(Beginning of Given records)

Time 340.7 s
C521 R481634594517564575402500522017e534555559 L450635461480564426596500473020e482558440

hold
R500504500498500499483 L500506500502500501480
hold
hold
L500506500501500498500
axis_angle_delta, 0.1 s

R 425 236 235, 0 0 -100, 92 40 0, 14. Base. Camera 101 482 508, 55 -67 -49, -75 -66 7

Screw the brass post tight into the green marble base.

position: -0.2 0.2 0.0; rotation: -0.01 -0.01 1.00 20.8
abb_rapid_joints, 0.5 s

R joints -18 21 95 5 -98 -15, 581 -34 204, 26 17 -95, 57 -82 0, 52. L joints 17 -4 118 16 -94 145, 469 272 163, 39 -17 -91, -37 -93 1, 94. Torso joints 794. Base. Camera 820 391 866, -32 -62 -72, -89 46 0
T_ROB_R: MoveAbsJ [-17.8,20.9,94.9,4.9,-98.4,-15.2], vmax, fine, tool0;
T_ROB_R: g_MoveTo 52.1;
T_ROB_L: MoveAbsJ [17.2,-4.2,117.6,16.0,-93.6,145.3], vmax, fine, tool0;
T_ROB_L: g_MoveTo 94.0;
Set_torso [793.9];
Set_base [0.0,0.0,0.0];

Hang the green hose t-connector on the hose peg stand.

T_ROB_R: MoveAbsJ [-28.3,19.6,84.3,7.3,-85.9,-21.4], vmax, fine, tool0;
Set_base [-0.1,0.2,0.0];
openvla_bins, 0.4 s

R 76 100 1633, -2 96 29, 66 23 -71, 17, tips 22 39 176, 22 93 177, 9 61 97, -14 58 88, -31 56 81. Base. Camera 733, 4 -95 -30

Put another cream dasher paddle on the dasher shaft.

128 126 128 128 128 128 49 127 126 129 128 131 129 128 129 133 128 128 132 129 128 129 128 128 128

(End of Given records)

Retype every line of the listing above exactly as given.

Time 340.7 s
C521 R481634594517564575402500522017e534555559 L450635461480564426596500473020e482558440

hold
R500504500498500499483 L500506500502500501480
hold
hold
L500506500501500498500
axis_angle_delta, 0.1 s

R 425 236 235, 0 0 -100, 92 40 0, 14. Base. Camera 101 482 508, 55 -67 -49, -75 -66 7

Screw the brass post tight into the green marble base.

position: -0.2 0.2 0.0; rotation: -0.01 -0.01 1.00 20.8
abb_rapid_joints, 0.5 s

R joints -18 21 95 5 -98 -15, 581 -34 204, 26 17 -95, 57 -82 0, 52. L joints 17 -4 118 16 -94 145, 469 272 163, 39 -17 -91, -37 -93 1, 94. Torso joints 794. Base. Camera 820 391 866, -32 -62 -72, -89 46 0
T_ROB_R: MoveAbsJ [-17.8,20.9,94.9,4.9,-98.4,-15.2], vmax, fine, tool0;
T_ROB_R: g_MoveTo 52.1;
T_ROB_L: MoveAbsJ [17.2,-4.2,117.6,16.0,-93.6,145.3], vmax, fine, tool0;
T_ROB_L: g_MoveTo 94.0;
Set_torso [793.9];
Set_base [0.0,0.0,0.0];

Hang the green hose t-connector on the hose peg stand.

T_ROB_R: MoveAbsJ [-28.3,19.6,84.3,7.3,-85.9,-21.4], vmax, fine, tool0;
Set_base [-0.1,0.2,0.0];
openvla_bins, 0.4 s

R 76 100 1633, -2 96 29, 66 23 -71, 17, tips 22 39 176, 22 93 177, 9 61 97, -14 58 88, -31 56 81. Base. Camera 733, 4 -95 -30

Put another cream dasher paddle on the dasher shaft.

128 126 128 128 128 128 49 127 126 129 128 131 129 128 129 133 128 128 132 129 128 129 128 128 128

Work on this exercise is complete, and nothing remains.